TP6 (Rechtswissenschaft & Digital Humanities): Legal LOD – Konzept-basierte Erschließung von mehrsprachigen europäischen Rechtstexten
The subject of the legal sub-project is the development of a multilingual corpus of European legal texts relating to digitization, such as the Digital Services Act 19 October 2022 (Regulation 2022/2065). This type of text is available in the 24 official languages of the EU, whereby all language versions are equally binding and are therefore in principle considered to have the same content, whereby the principle of equality of EU law is to be realized in all Member States. However, due to the complex editing, coordination and translation processes, there are always differences in detail that cannot be found and clarified using the simple synoptic display on the EUR-Lex platform. The sub-project aims to solve this problem by: (a) automatically aligning the legal texts sentence by sentence; (b) identifying key legal terms and other concepts and making them available as an LOD-enabled ontology; (c) annotating these concepts across the translations (first manually, then automatically); and finally (d) enabling a concept-guided search for term usages and definitions of relevant terms across different language versions, so that passages that differ in detail can be identified and their significance for Europe-wide national case law can be assessed.
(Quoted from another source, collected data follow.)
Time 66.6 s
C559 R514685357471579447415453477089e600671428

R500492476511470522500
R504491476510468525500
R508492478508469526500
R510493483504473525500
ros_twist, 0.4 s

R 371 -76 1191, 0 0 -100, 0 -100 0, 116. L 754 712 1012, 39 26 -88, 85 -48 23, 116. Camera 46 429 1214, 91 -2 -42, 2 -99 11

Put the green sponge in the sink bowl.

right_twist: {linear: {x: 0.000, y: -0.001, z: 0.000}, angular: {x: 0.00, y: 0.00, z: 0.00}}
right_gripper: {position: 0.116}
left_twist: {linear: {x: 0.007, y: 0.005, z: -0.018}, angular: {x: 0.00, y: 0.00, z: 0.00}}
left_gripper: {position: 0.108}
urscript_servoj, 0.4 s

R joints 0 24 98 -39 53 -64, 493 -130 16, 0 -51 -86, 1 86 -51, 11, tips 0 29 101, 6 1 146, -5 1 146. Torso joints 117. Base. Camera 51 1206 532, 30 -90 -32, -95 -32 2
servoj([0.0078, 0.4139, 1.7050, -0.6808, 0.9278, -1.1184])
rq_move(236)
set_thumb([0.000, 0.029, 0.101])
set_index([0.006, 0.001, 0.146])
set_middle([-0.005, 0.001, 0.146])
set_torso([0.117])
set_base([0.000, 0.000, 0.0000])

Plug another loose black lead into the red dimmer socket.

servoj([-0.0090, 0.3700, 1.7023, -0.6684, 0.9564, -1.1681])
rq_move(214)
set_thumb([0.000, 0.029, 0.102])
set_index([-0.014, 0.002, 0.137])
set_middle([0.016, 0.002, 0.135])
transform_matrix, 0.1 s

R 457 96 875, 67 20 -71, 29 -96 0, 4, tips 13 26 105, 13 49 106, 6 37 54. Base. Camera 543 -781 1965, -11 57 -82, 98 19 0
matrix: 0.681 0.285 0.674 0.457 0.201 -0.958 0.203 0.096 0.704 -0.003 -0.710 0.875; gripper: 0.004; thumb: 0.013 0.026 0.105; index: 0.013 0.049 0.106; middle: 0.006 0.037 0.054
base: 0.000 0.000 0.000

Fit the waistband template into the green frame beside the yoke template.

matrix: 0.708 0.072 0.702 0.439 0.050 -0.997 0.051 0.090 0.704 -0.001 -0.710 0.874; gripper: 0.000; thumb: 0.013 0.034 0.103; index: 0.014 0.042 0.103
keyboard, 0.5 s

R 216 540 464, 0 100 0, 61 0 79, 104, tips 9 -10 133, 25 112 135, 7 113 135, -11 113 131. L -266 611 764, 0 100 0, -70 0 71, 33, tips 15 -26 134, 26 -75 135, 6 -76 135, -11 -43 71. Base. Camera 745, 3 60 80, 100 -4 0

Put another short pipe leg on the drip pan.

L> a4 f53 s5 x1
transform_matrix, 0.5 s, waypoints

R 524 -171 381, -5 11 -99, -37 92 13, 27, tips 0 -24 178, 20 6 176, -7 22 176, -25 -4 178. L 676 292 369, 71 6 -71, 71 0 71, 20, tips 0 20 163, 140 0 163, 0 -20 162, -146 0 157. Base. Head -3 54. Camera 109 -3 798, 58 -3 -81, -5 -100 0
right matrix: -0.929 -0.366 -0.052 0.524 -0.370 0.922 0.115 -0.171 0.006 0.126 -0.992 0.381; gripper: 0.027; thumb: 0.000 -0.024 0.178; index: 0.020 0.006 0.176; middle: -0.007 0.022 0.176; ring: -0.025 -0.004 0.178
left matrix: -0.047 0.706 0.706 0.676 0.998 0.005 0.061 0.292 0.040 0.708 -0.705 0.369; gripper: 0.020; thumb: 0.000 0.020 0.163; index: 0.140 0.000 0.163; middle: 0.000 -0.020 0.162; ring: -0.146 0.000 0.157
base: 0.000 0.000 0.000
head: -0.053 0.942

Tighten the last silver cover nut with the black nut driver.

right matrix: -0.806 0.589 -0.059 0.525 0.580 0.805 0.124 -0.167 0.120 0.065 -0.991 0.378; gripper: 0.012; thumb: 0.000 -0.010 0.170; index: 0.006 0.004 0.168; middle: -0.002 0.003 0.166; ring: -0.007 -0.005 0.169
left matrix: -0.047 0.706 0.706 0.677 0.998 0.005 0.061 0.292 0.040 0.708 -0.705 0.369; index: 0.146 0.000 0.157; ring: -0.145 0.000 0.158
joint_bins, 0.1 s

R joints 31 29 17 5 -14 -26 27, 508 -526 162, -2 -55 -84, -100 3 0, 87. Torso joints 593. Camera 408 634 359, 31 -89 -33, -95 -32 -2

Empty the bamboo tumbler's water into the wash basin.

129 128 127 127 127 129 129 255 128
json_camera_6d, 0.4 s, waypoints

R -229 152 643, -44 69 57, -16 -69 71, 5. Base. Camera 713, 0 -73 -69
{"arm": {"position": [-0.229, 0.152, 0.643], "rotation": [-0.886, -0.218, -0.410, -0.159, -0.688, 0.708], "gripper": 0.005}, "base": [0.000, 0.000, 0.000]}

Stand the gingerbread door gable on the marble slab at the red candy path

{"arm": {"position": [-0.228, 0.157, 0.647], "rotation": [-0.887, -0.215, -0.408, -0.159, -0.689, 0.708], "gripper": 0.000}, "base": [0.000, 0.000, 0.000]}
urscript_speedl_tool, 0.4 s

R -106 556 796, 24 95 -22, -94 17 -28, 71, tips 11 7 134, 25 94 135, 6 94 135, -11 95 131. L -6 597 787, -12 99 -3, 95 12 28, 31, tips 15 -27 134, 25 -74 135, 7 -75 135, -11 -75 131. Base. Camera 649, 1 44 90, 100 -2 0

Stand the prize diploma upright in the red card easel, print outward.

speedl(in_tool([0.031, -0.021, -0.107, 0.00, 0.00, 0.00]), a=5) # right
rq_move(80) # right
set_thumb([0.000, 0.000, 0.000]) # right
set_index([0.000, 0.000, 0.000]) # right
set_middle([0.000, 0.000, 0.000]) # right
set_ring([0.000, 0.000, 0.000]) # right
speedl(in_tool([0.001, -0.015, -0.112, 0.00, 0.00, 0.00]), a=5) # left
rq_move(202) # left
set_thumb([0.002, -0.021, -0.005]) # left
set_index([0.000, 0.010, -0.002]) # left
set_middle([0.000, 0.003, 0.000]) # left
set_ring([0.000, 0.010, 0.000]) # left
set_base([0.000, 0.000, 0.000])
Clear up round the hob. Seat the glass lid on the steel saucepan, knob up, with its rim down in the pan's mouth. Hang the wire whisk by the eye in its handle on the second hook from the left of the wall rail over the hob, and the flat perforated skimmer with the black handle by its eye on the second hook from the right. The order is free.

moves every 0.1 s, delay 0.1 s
The free availability of the texts and their availability in semi-structured HTML format are conducive to this project.
TP7 Querschnittsprojekt: Integration und Föderation von LOD-Ressourcen: Domänenüber-greifende Modellierung geisteswiss. Fachwissens
The sub-project is intended to provide methodological and conceptual support by developing one or more data models for specialist knowledge in the humanities in consultation with the other TPs involved in the network and facilitating their integration into the common knowledge graph. In terms of the formal description of knowledge, the techniques commonly used to organize and represent knowledge, such as catalogs, glossaries, taxonomies, classifications, thesauri, semantic networks, ontologies and frames, are tested for their applicability in the respective project situations. The approach is modular, i.e. a distinction is made between cross-domain and domain-specific entities and predicates.
INF (TCDH und UB): Infrastruktur für LOD und Support (Burch, Schirra, Röpke)
As a cross-sectional project, the INF sub-project is intended to implement central technical requirements and methods for the other sub-projects and thus lay the foundations for the interoperability of the data modeled in the TPs and support professional research data management (RDM). The software basis for this is the general Wikidata platform (www.wikidata.org) on the one hand and a separate Wikibase instance on the other, which can accommodate project-specific data that initially does not have general Wikidata identifiers but is nevertheless stored in a Wikidata framework and can be interoperably linked with other parts of the knowledge graph that is created in LODinG. Technically, WikiData, like all projects operated by the Wikimedia Foundation, is based on MediaWiki and uses a Wikibase consisting of a repository to store structured data. The INF project is developing interfaces for this framework in order to be able to synchronize data.